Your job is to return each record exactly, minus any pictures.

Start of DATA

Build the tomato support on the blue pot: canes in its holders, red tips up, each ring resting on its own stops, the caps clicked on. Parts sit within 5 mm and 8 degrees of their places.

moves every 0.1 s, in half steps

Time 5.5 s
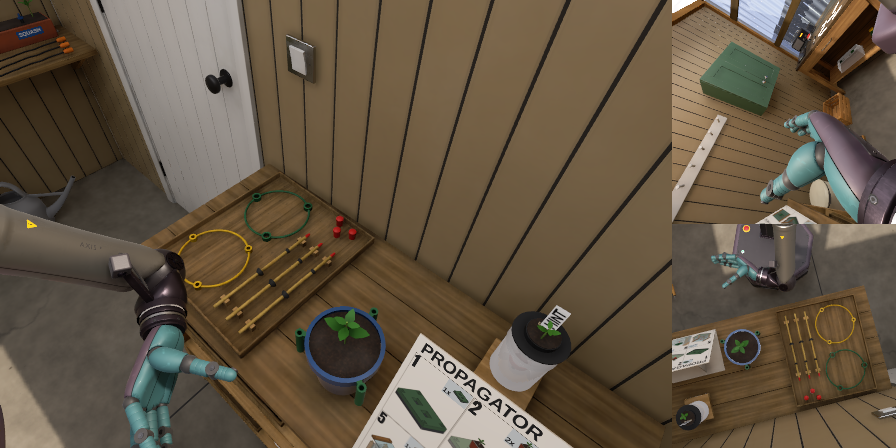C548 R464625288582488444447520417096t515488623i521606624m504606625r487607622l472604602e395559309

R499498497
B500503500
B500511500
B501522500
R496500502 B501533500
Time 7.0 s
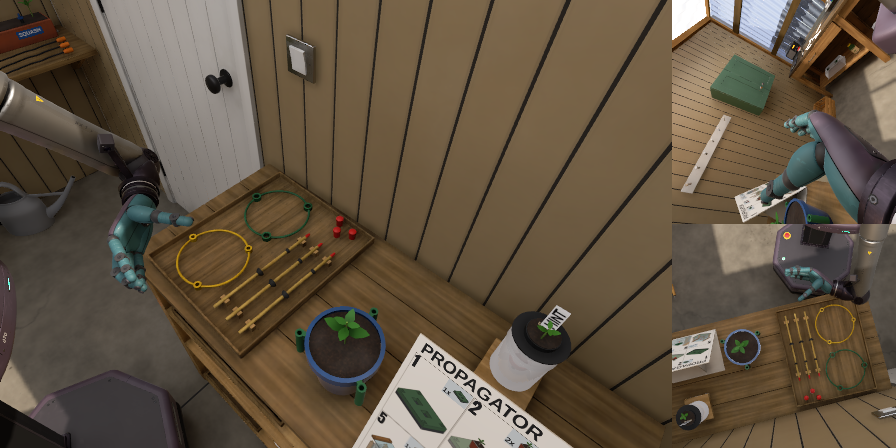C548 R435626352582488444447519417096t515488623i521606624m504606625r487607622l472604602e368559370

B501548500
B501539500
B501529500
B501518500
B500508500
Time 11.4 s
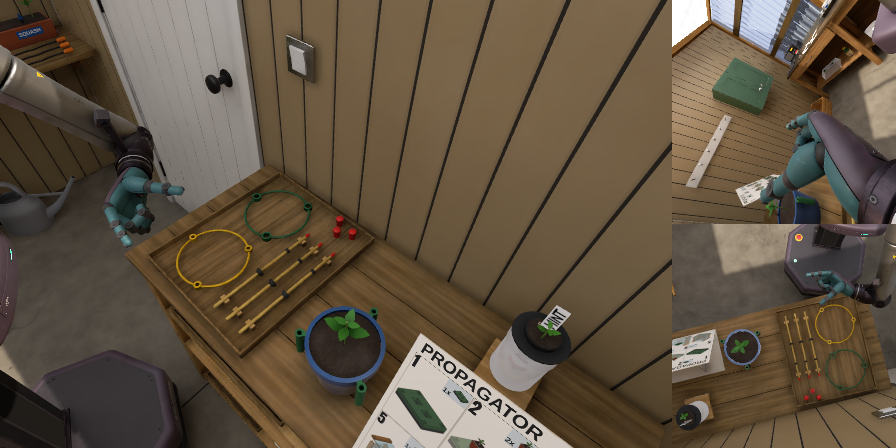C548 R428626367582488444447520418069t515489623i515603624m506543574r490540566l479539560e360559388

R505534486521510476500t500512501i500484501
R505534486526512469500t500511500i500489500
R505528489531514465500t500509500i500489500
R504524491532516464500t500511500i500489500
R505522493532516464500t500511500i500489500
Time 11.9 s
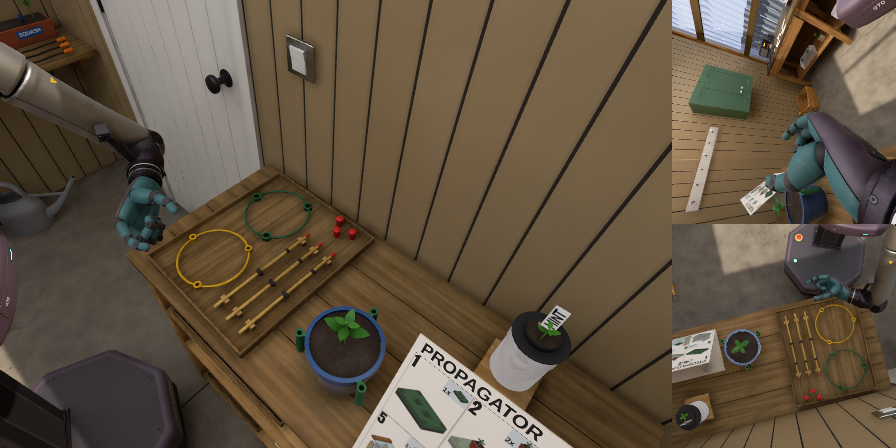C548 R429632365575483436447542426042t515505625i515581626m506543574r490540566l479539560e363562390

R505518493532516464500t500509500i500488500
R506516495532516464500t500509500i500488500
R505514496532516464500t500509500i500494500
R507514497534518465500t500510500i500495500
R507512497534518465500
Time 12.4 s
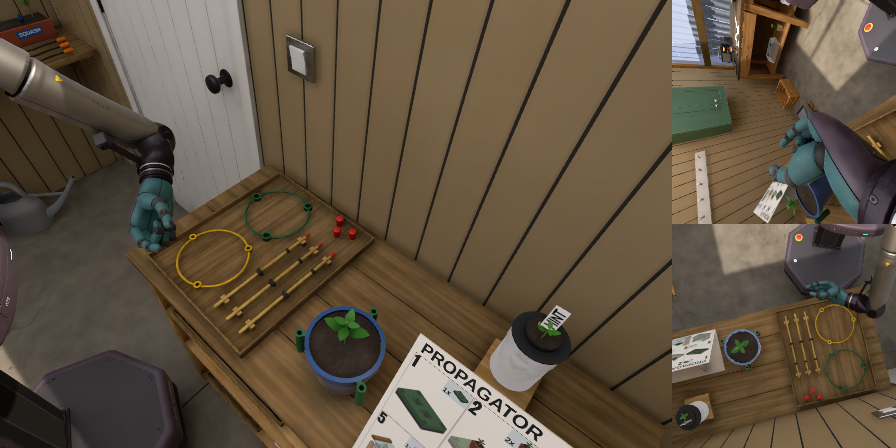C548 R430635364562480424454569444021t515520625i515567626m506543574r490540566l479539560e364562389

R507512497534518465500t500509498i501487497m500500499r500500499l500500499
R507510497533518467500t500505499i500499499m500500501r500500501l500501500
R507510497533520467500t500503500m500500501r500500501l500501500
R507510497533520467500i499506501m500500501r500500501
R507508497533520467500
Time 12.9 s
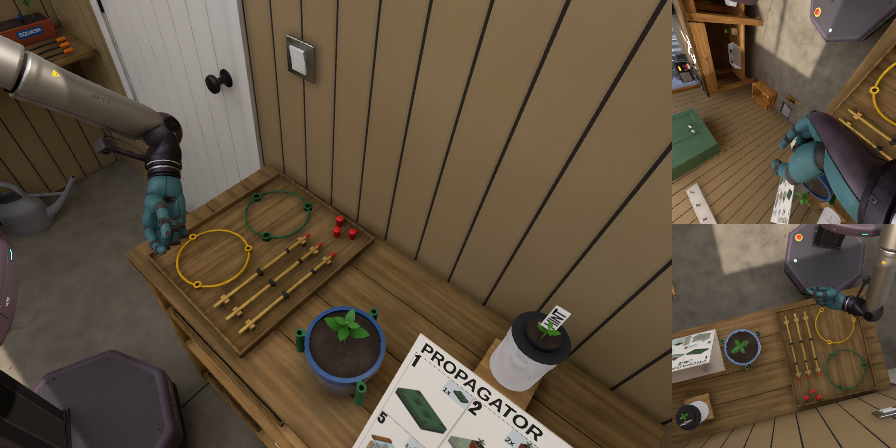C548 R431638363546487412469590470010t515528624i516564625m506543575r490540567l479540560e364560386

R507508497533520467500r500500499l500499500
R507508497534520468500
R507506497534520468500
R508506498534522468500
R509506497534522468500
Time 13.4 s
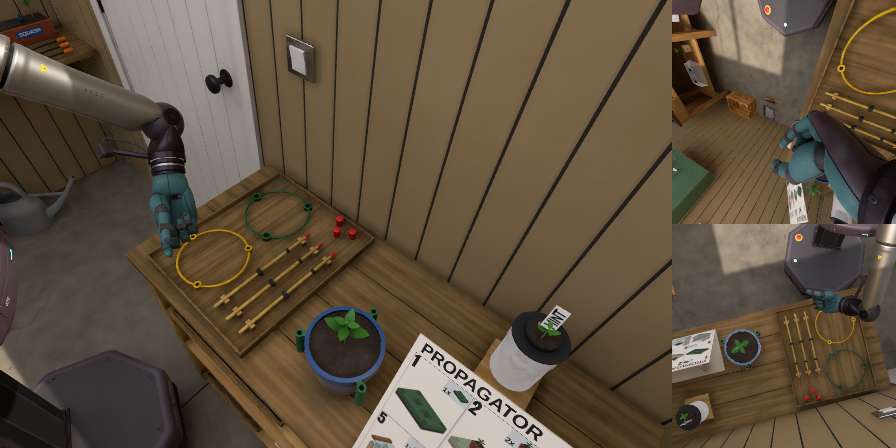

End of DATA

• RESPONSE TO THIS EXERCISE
Build the tomato support on the blue pot: canes in its holders, red tips up, each ring resting on its own stops, the caps clicked on. Parts sit within 5 mm and 8 degrees of their places.

moves every 0.1 s, in half steps

Time 5.5 s
C548 R464625288582488444447520417096t515488623i521606624m504606625r487607622l472604602e395559309

R499498497
B500503500
B500511500
B501522500
R496500502 B501533500
Time 7.0 s
C548 R435626352582488444447519417096t515488623i521606624m504606625r487607622l472604602e368559370

B501548500
B501539500
B501529500
B501518500
B500508500
Time 11.4 s
C548 R428626367582488444447520418069t515489623i515603624m506543574r490540566l479539560e360559388

R505534486521510476500t500512501i500484501
R505534486526512469500t500511500i500489500
R505528489531514465500t500509500i500489500
R504524491532516464500t500511500i500489500
R505522493532516464500t500511500i500489500
Time 11.9 s
C548 R429632365575483436447542426042t515505625i515581626m506543574r490540566l479539560e363562390

R505518493532516464500t500509500i500488500
R506516495532516464500t500509500i500488500
R505514496532516464500t500509500i500494500
R507514497534518465500t500510500i500495500
R507512497534518465500
Time 12.4 s
C548 R430635364562480424454569444021t515520625i515567626m506543574r490540566l479539560e364562389

R507512497534518465500t500509498i501487497m500500499r500500499l500500499
R507510497533518467500t500505499i500499499m500500501r500500501l500501500
R507510497533520467500t500503500m500500501r500500501l500501500
R507510497533520467500i499506501m500500501r500500501
R507508497533520467500
Time 12.9 s
C548 R431638363546487412469590470010t515528624i516564625m506543575r490540567l479540560e364560386

R507508497533520467500r500500499l500499500
R507508497534520468500
R507506497534520468500
R508506498534522468500
R509506497534522468500
Time 13.4 s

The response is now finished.